I didn't answer, and Seeber's eyes flared a little before he moved away. The acquaintance I was eating with said, "That guy doesn't want you around, Gene."
"Oh, Spider and I go way back. I had to lick him a time or two when we were little. Old Spider's never gotten over it, but he's naturally unpleasant with everybody."
The man was right, though. Spider Seeber was concerned over my reappearance. As far as I knew, he'd never given a rap before. I decided to keep my neighbor a little more in mind.
+++
Chapter 4
Coming into Duncannon in a pouring rain gave me my plan for a first payback against Jello and the other bikers.
It was noon on a weekday. The bikers' clubhouse was closed and deserted looking, but I never passed without looking the place over. The rain swept off the roadway and gathered in puddles until overflow sent small streams pouring through planned drainage and finally into the river.
The shallow groove dug by the club to align their rear wheels was awash with inches of water, and that showed me how to make my first strike.

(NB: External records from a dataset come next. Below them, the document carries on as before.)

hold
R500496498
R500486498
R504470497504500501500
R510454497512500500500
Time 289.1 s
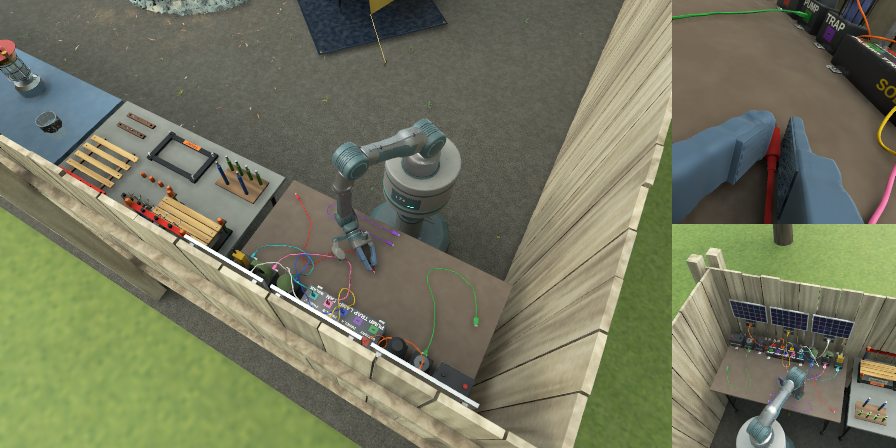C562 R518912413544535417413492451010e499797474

Even then, I went home to think about it and work out the moves in exact detail. A good plan is always a simple one, but that did not mean you could be careless. Usually, even the best schemes go awry and require changes right in the middle of things. My experience in mean underhandedness was limited, and I needed time to get my ducks in line.
I was also bothered some by what I was going to do.
Most of us have moral codes that descry destroying property. It's shabby to tear down fences, slash tires, or sugar gas tanks. That kind of stuff shames the perpetrator about as much as it hurts the victim.
What I figured on doing was a thousand times more destructive, so I had to make sure my track ran true, and that I would not feel guilt later on. I gave it a night's reasoning and satisfied any reservations that cropped up.
First I drove up to Williamsport and filled a twenty gallon drum mostly with kerosene, but topped
by a couple of gallons of gas.
I had prepared the drum by chiseling out one end and disposing of the lid in a community dumpster while passing through Lewisburg.
I filled the container at a rural, pump-it-yourself station, where the attendant stayed inside beneath his air conditioner and took your word on how much you owed.
Next, I stretched fifteen plastic garbage bags over the filled barrel's open end and sealed their edges to the drum with half a roll of duct tape. I threw the rest of the roll away on the way home, so nothing could be traced to me. Not that I expected any tracing, but I took no chances.
Nondescript buildings separated the bikers' club from the Riviera Bar, where customers came and went with some frequency. During early dark, I muscled the fuel barrel into an inconspicuous spot alongside the building closest to the clubhouse. My sore ribs protested, and I tipped and wheeled the one hundred and fifty pound drum that I would ordinarily have carried away.
I had picked a good time of night. No traffic highlighted my activities. I pulled away and circled back to park where I could watch. No one appeared to investigate, and I would have been surprised if they had.
In daylight, the drum barely showed and would arouse no interest. Now I had only to wait.
Saturday was the club's busy night. My Saturday was typically August, hot and dust dry. Rain would have put me off, and not many bikers would have appeared.
The Harleys came in, and music thumped torrid beats. The barbells clashed, and voices shouted. Beer was flowing, and best of all, Jello Gorse was right in the middle of it. So was his motorcycle.
I made two driving passes before deciding the mood was right. Then I parked in deep shadow behind the truck stop. When there was no traffic I crossed the highway up where the bridge begins. I had only two pieces of equipment, a railroad flare and my jackknife.